Jamais les défis stratégiques n'ont semblé si nombreux pour la France et les Européens qu'en ce début d'année 2020 : crises actives au Moyen-Orient et au Sahel, imprévisibilité de Moscou, rhétorique belliciste de Pékin, affaiblissement de Washington, hégémonie d'acteurs "privés" dans le domaine du numérique. Si la donne stratégique est dynamique, elle ne peut pas faire oublier que les États ne maîtrisent qu'une partie de cette équation. L'impossible maîtrise des espaces communs et de la globalisation, par sa complexité et par la simultanéité de ses effets dans d'innombrables domaines (énergie, numérique, informationnel, commerce, recherche, industrie, spatial, etc.), est un défi permanent à la souveraineté des États.


Extrait :
La pérennité de la souveraineté nationale ne peut plus se penser hors d'une dimension multinationale. La France dispose de deux vecteurs complémentaires pour assurer l'environnement de sa souveraineté nationale : l'organisation du traité de l'Atlantique Nord, pour la conduite d'opérations majeures en coalition et son corollaire de défense collective (article 5) et l'Union européenne pour la politique industrielle de défense et les opérations limitées. Système OTAN, système communautaire : deux faces complémentaires de l'environnement de la souveraineté nationale. Les Européens ont intégré l'idée que la défense collective de l'Europe passe nécessairement par l'OTAN. Cette compréhension est si bien ancrée au sein des 27 que l'article 42 du traité sur l'Union européenne prévoit que la défense collective de l'Union ne peut pas exclure l'OTAN.
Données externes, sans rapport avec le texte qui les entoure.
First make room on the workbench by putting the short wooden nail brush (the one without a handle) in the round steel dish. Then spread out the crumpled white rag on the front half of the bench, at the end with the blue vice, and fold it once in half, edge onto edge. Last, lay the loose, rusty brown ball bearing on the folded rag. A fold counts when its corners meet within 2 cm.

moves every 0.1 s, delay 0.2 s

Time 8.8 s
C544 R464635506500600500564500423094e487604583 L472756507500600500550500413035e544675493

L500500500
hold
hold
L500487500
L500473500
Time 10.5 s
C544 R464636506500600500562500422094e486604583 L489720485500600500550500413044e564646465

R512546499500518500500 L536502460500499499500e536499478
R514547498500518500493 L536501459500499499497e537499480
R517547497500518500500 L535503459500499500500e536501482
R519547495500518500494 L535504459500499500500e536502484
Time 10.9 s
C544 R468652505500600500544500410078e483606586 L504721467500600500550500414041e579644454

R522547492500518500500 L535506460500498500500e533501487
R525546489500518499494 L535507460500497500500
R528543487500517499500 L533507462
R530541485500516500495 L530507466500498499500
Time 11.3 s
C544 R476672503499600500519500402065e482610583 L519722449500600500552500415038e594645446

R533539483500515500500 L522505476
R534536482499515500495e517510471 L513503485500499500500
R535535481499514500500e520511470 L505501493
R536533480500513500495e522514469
De la Pax Americana au burden sharing : de l'inconditionnalité à la rationalisation du lien transatlantique


La fin de la guerre froide fut l'occasion pour les Européens de s'affranchir partiellement de la dépendance militaire des États-Unis. Toutefois, l'Histoire, dont certains prédisait la fin, a conduit à des baisses massives des budgets de la défense et allait rapidement se réimposer dans les agendas politiques et militaires : Yougoslavie, Somalie, Afghanistan, Irak, Sahel. Faute d'être en mesure de porter un projet politique structuré en matière de défense, nombre d'États européens se sont convaincus, à défaut de pouvoir se défendre eux-mêmes, que les États-Unis seraient plus enclins à défendre un Allié-client.